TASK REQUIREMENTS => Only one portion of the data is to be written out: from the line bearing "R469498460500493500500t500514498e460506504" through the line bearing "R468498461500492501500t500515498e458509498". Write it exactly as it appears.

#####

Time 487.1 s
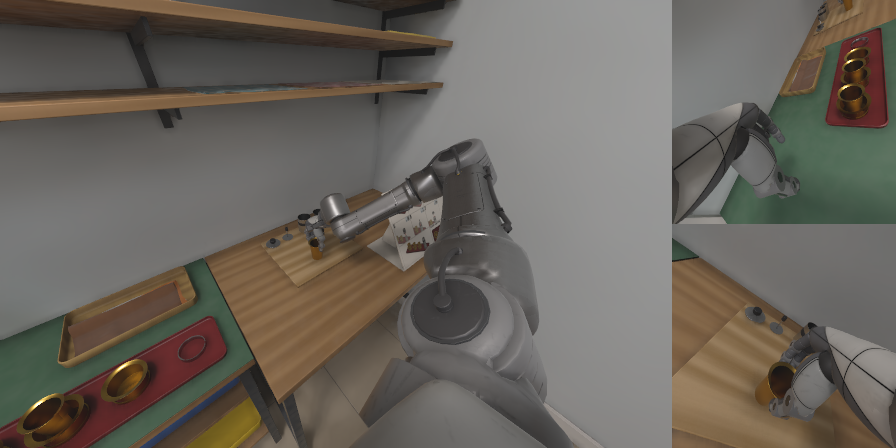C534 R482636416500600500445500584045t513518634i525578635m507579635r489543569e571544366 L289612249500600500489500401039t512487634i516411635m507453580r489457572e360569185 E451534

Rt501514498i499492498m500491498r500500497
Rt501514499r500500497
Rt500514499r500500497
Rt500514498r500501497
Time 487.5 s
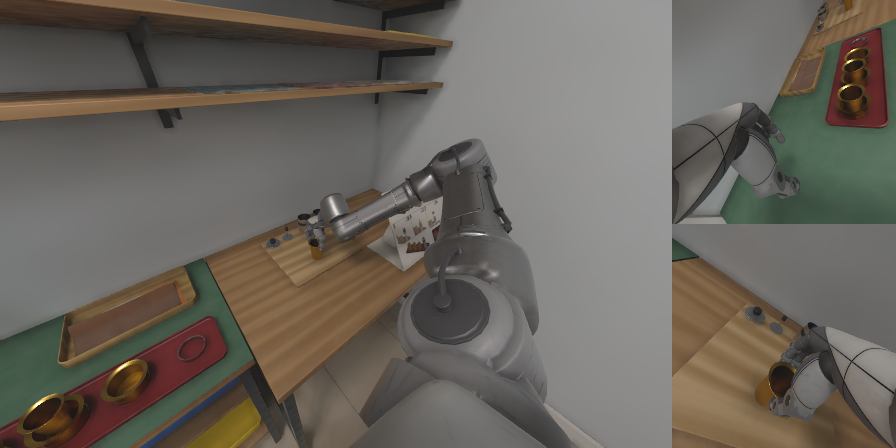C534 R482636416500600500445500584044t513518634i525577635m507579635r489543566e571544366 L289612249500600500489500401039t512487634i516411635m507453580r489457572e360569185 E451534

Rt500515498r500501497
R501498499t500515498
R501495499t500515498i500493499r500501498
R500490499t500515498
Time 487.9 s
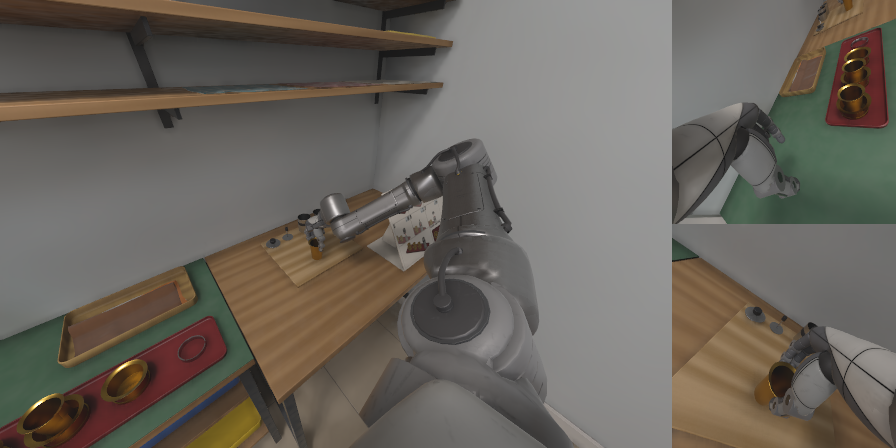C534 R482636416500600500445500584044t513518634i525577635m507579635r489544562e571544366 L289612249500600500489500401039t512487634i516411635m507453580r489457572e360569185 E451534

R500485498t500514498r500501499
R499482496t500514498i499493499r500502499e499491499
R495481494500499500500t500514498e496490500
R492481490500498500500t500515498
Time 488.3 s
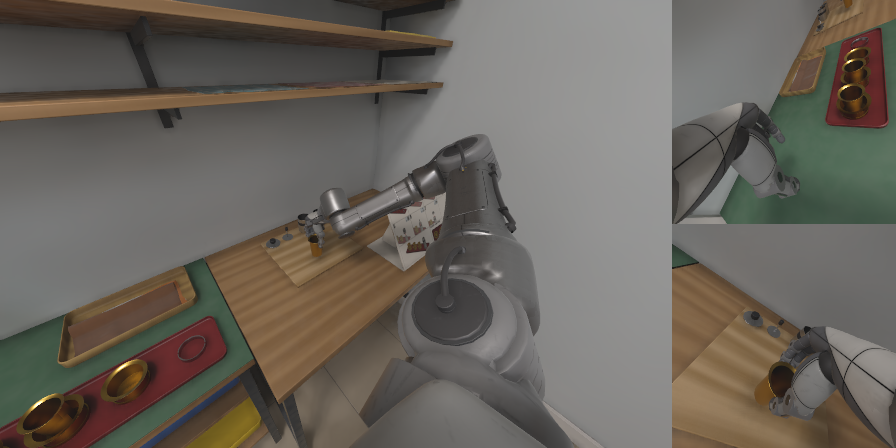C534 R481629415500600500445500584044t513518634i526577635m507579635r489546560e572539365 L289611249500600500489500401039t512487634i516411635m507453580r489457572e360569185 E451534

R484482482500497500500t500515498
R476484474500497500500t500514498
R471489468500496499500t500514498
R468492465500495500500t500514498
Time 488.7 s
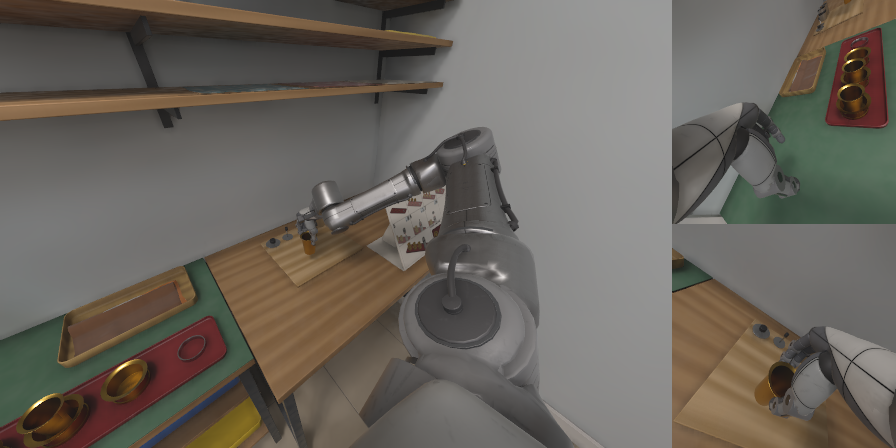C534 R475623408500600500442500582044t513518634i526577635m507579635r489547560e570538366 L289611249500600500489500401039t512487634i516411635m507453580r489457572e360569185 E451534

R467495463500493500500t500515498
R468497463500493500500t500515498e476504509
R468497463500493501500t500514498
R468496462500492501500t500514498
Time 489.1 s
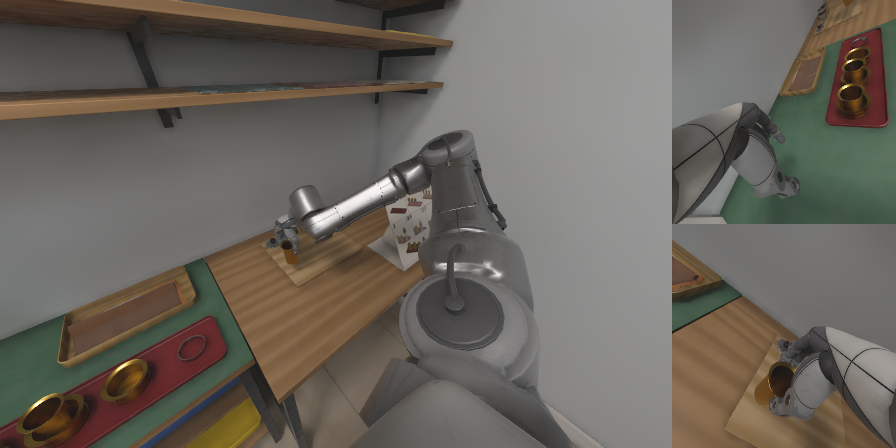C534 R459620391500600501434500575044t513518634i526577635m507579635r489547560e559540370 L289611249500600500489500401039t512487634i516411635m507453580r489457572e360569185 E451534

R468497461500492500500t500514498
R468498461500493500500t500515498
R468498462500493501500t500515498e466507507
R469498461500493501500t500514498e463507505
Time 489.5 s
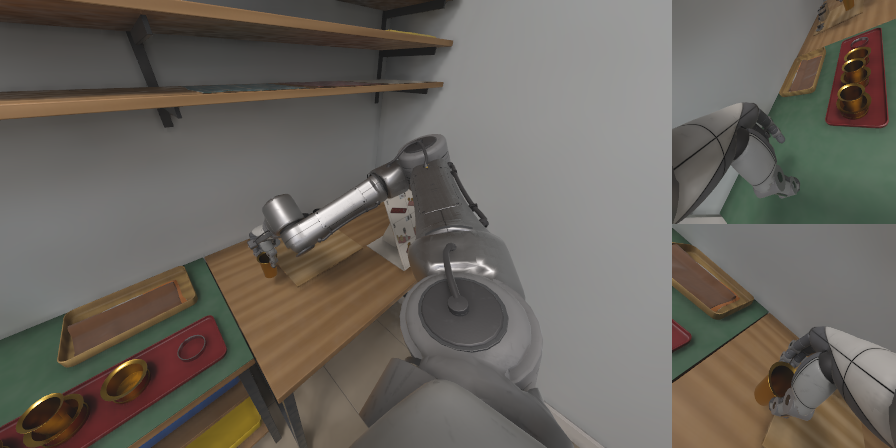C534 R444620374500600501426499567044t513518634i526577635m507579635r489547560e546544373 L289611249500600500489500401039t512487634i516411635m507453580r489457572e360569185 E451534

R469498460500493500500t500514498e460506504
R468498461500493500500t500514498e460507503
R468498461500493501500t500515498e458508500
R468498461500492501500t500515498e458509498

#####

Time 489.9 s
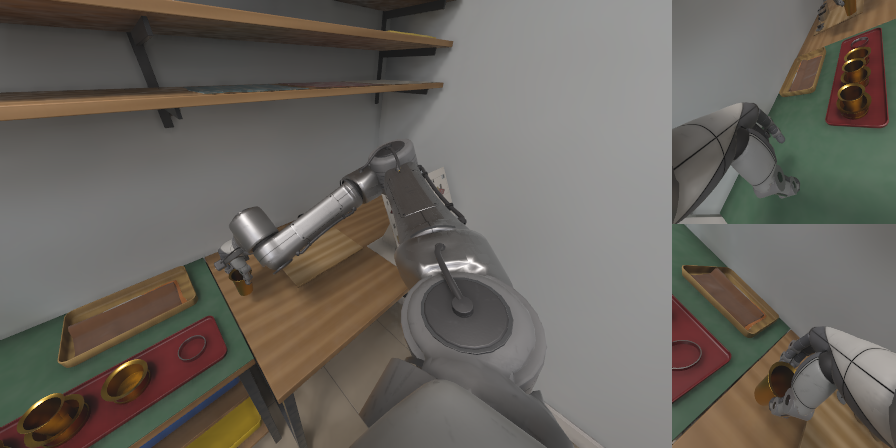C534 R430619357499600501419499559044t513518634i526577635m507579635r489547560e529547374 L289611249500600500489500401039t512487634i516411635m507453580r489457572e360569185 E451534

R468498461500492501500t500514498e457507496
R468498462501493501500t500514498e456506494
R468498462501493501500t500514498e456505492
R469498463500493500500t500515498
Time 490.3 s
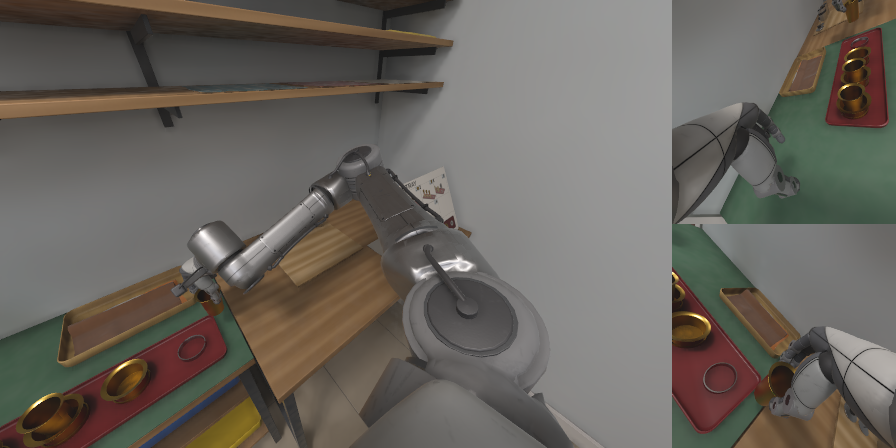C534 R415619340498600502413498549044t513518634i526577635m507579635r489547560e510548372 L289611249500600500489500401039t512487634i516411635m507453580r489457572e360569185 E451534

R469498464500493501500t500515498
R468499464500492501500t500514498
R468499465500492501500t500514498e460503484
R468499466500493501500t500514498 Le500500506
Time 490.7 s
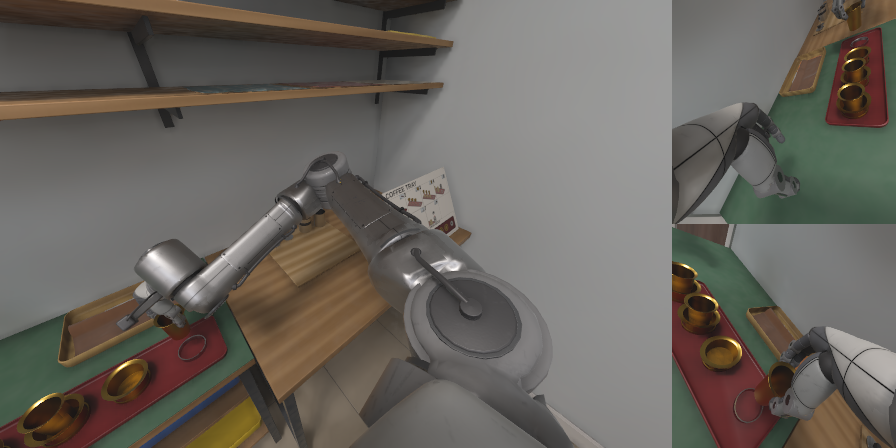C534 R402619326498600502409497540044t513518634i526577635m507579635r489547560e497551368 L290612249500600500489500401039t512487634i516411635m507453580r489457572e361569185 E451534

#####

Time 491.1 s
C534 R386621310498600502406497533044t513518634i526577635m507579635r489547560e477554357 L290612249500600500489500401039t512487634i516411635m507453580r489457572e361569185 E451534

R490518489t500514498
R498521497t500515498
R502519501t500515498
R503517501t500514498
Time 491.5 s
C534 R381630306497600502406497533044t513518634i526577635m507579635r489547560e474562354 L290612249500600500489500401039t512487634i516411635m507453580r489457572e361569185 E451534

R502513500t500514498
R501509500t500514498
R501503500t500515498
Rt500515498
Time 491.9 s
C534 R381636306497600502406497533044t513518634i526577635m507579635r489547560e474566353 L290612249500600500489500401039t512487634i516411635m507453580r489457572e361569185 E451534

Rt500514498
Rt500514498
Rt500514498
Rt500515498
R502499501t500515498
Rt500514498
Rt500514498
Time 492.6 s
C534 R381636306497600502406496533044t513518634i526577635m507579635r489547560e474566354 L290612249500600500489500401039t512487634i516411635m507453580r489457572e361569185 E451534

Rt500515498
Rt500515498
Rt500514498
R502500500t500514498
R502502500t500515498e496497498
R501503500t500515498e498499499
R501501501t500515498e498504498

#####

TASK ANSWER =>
R469498460500493500500t500514498e460506504
R468498461500493500500t500514498e460507503
R468498461500493501500t500515498e458508500
R468498461500492501500t500515498e458509498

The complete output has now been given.